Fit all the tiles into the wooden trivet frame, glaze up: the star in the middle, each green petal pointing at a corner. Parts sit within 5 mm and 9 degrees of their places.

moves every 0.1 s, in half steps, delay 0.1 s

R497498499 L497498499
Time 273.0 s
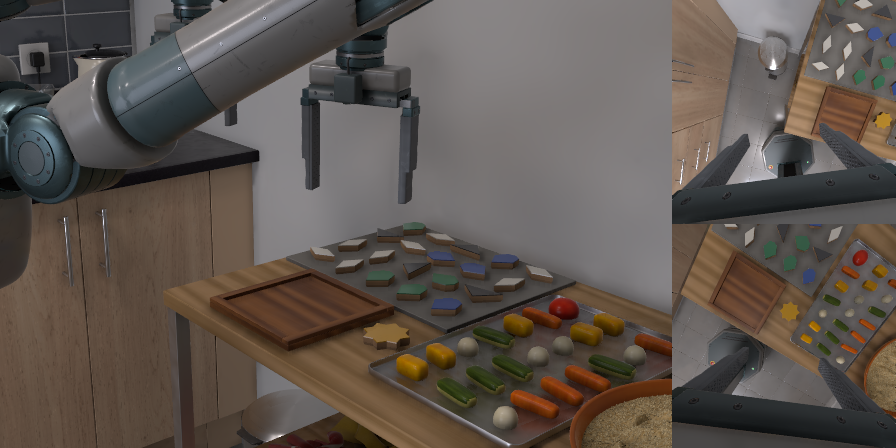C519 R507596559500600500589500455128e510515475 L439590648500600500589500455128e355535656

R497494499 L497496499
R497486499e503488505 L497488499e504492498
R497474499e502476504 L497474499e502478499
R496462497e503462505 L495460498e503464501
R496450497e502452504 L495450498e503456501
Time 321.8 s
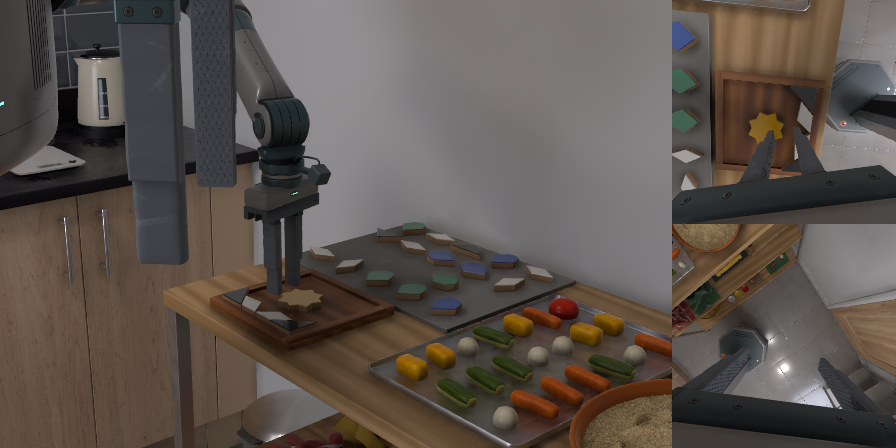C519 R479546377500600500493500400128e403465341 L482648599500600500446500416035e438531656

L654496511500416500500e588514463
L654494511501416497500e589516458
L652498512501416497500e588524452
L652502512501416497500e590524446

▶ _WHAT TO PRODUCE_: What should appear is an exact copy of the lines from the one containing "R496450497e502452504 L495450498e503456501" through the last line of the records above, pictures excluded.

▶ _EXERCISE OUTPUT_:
R496450497e502452504 L495450498e503456501
Time 321.8 s
C519 R479546377500600500493500400128e403465341 L482648599500600500446500416035e438531656

L654496511500416500500e588514463
L654494511501416497500e589516458
L652498512501416497500e588524452
L652502512501416497500e590524446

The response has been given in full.